The relatively high rates of ICP may be the result of pathologist opinion or methodology of specimen processing. Specimens in Group A underwent extended assessment, including histological assessment of the entire specimen, regardless of specimen weight. In this group, 57% of cancers diagnosed had a specimen weight > 12 g. In laboratories that perform standard handling as suggested by CAP, the potential for a missed diagnosis becomes apparent. Further, of the cancers diagnosed in the younger group, 50% of cases had cancer in only one block. These findings suggest embedding and assessment of complete specimens should occur to maintain diagnostic accuracy. The cost implications of such practice must be considered and represents scope for further research.

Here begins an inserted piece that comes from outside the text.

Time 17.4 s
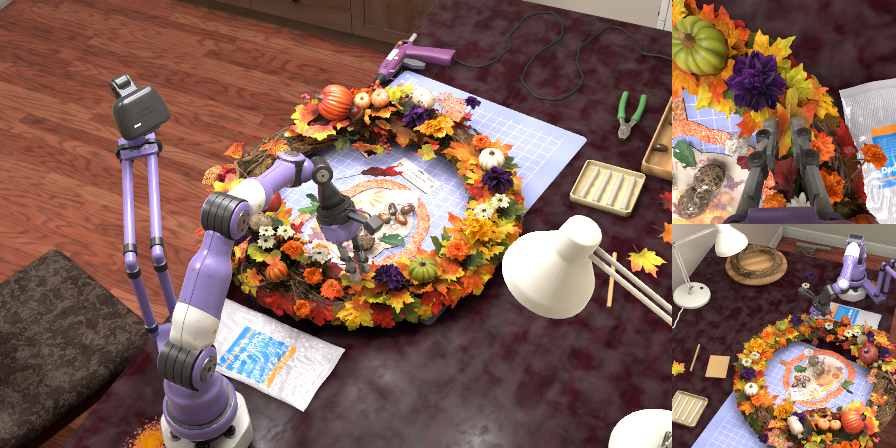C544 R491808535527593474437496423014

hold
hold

Within the younger cohort (Group A), a significant proportion diagnosed with cancer on TURP underwent further oncological management. Of these men 10/30 (33%) underwent some form of treatment with a curative intent including prostatectomy, radiotherapy, or androgen deprivation. Interestingly, staging on TURP tends to predict the stage of subsequent specimens obtained from transrectal biopsies and prostatectomy. However, anecdotally, this is not entirely reliable, as seen in Case 6 in the TRUS specimens (Table 3). Furthermore, several cases were significantly upstaged on subsequent pathological assessment (Cases 2, 5, and 7). Due to this, we recommend that all patients diagnosed with cancer on TURP should undergo further pathological testing to clarify the extent of the local disease. In particular, patients being considered for active surveillance following low-grade prostate cancer on TURP should undergo further assessment to exclude high grade disease in the peripheral zone.

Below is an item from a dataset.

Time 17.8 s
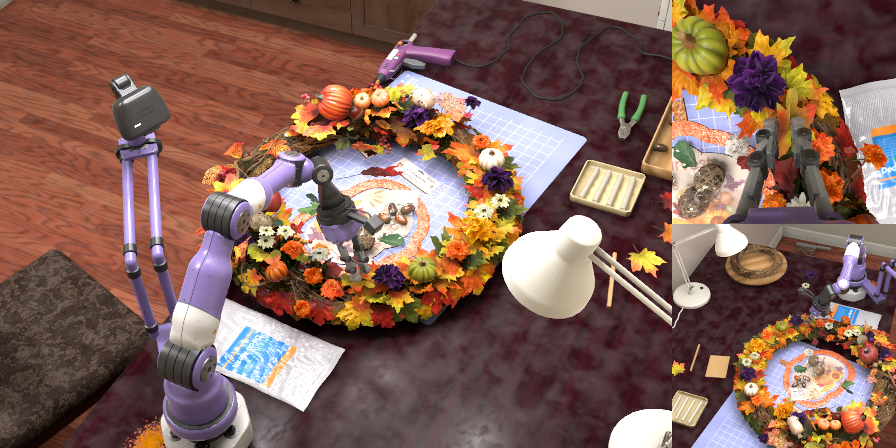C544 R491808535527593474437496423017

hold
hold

The current study suggests that detection of ICP on TURP may be clinically significant, even in a younger cohort. The introduction of nonablative therapies, such as laser prostatectomy or urolift, pose the difficult issue of a lack of prostatic specimen for histopathological analysis, potentially leading to diagnostic compromise. This situation poses the question—should we be performing transrectal biopsies targeting the transitional zone prior to, or during, laser prostatectomy to exclude prostate cancer? Alternatively, is monitoring the trend in PSA following the establishment of a new baseline sufficient?

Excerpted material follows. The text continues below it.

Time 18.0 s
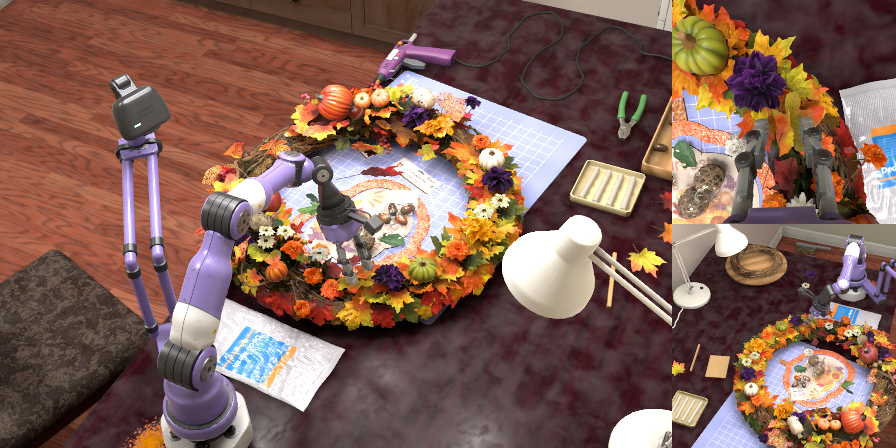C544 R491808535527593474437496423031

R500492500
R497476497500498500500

Several limitations were identified within the current study. Histopathological analysis was performed by a single uropathologist and may account for a high rate of prostate cancer through overdiagnosis. To address this concern, all small foci were confirmed with PIN4 immunoperoxidase stains. The cohort examined in the study represents patients from the private sector within Australian practice, potentially introducing selection bias. This cohort may have also been exposed to a more aggressive treatment protocol. While this study identifies the importance of diagnosis of ICP in younger males, a larger, more comprehensive study is required to ascertain rates in the larger population and clinical significance. Crucial clinical details were not available for analysis including PSA, digital rectal examination findings, and previous medical history.

The current study shows that prostate cancer is not uncommon in TURP specimens in men up to age 65 years. Many of these cancers are clinically significant, requiring further oncological management. Despite thorough histopathological assessment, 50% of cases had tumor in only one block. These findings suggest that all of the TURP specimens in men up to 65 years should be submitted for pathological examination. These findings are also of importance given the increasing use of laser prostatectomy and the consequent loss of tissue for pathological examination. This may lead to an underidentification of cancer in these men.

Conflicts of interest

The authors have no conflicts of interest to declare.